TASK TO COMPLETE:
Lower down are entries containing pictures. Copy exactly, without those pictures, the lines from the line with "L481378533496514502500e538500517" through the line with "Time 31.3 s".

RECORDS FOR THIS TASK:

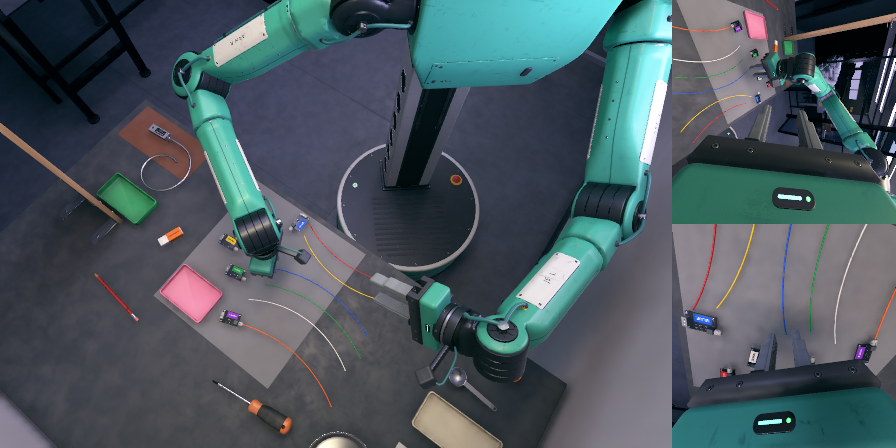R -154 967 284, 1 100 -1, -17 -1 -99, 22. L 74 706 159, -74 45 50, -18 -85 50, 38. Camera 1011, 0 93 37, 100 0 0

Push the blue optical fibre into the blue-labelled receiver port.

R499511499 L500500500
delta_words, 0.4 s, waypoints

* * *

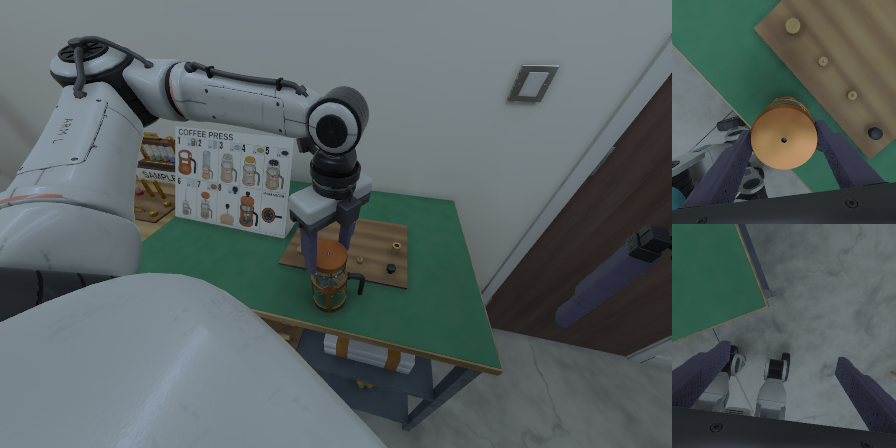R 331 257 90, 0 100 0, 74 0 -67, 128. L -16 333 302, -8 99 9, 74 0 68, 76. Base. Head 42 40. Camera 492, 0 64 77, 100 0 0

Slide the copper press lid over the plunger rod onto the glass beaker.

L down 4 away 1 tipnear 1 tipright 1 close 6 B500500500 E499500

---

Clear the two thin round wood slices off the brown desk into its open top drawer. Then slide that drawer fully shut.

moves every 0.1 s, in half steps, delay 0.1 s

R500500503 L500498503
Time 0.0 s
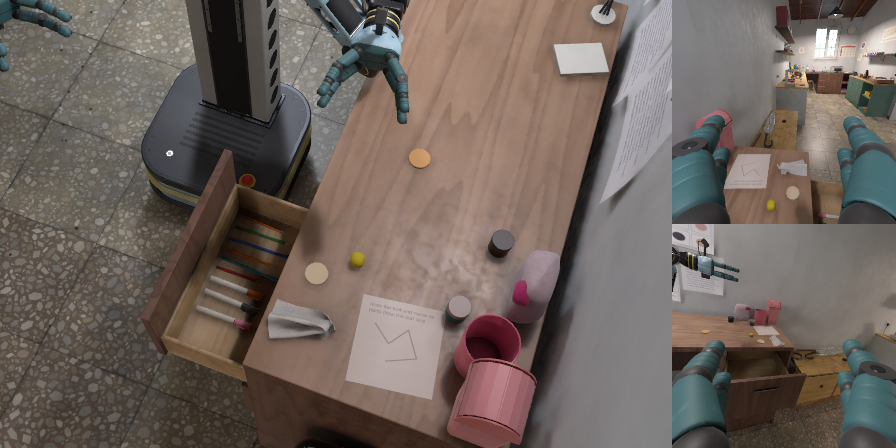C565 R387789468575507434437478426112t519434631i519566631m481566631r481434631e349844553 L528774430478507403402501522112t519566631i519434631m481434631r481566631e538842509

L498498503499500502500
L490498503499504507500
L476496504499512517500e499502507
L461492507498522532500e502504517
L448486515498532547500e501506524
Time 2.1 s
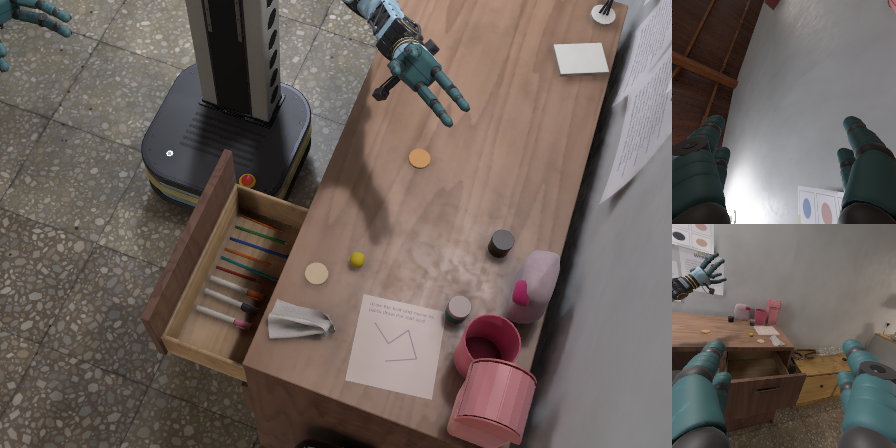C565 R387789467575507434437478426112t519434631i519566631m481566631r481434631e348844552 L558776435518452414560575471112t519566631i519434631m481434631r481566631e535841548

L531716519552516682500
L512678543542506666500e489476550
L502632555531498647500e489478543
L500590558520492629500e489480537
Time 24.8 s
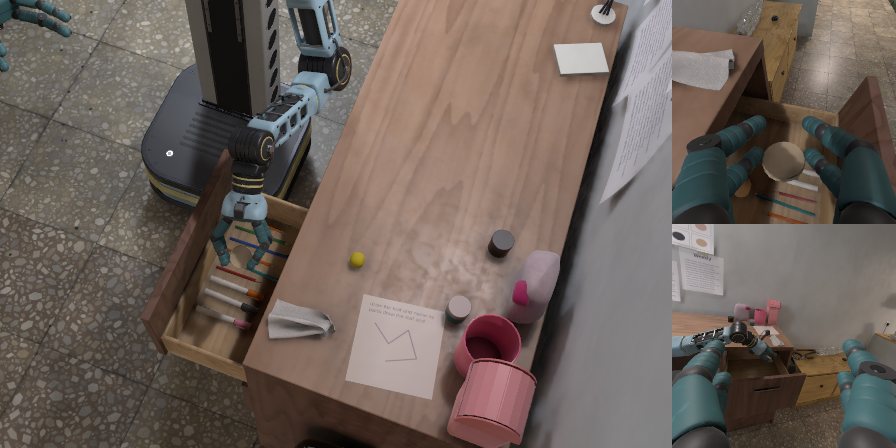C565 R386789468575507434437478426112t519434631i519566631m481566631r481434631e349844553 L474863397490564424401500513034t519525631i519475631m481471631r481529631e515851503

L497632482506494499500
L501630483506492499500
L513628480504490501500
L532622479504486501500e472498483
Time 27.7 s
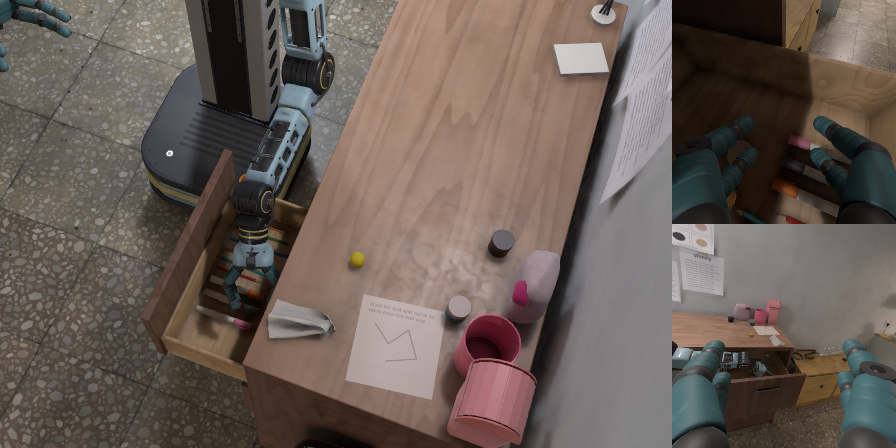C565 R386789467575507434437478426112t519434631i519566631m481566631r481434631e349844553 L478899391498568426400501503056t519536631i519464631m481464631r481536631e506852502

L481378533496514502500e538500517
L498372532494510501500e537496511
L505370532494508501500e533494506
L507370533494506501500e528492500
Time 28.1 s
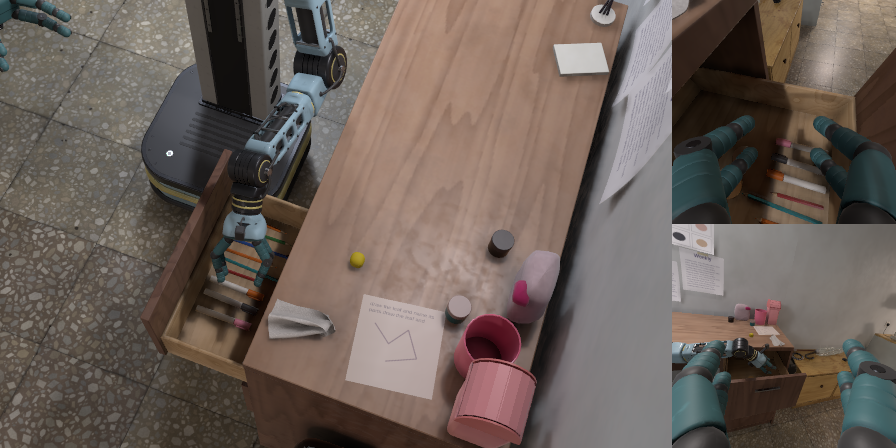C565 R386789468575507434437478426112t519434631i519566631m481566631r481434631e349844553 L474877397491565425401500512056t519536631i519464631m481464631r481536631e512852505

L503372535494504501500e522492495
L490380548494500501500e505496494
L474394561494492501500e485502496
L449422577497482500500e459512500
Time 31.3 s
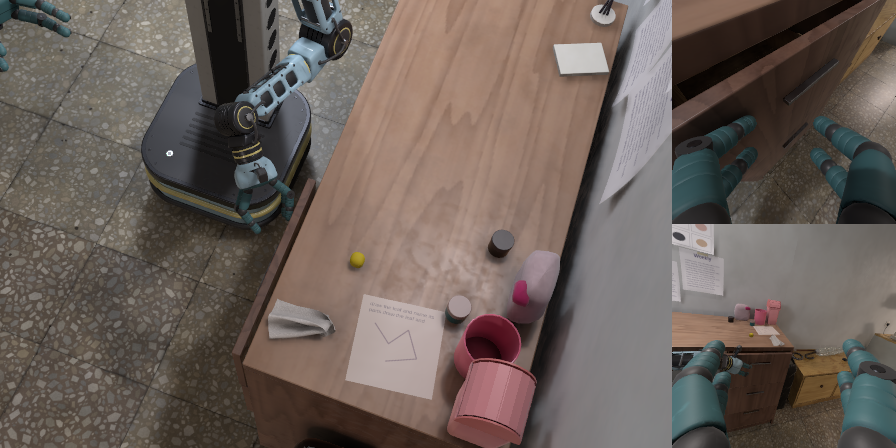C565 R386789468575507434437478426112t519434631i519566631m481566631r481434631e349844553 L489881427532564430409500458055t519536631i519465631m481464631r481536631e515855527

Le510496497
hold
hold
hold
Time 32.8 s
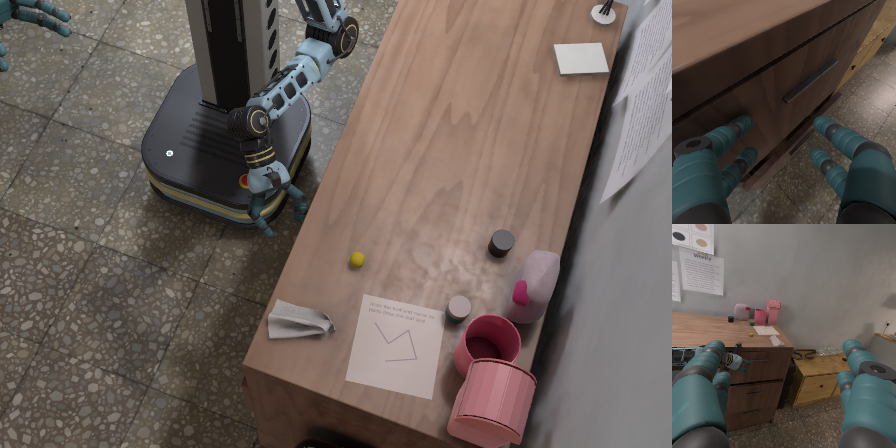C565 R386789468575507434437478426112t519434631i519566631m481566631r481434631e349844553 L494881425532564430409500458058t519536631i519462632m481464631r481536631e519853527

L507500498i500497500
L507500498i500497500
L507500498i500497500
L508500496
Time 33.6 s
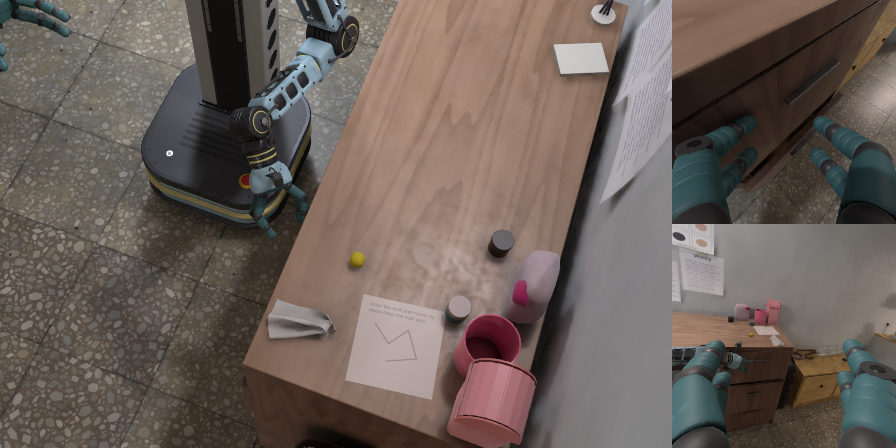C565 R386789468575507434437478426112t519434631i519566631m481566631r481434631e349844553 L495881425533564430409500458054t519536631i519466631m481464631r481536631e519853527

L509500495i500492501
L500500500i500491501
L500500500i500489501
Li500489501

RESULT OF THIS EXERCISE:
L481378533496514502500e538500517
L498372532494510501500e537496511
L505370532494508501500e533494506
L507370533494506501500e528492500
Time 28.1 s
C565 R386789468575507434437478426112t519434631i519566631m481566631r481434631e349844553 L474877397491565425401500512056t519536631i519464631m481464631r481536631e512852505

L503372535494504501500e522492495
L490380548494500501500e505496494
L474394561494492501500e485502496
L449422577497482500500e459512500
Time 31.3 s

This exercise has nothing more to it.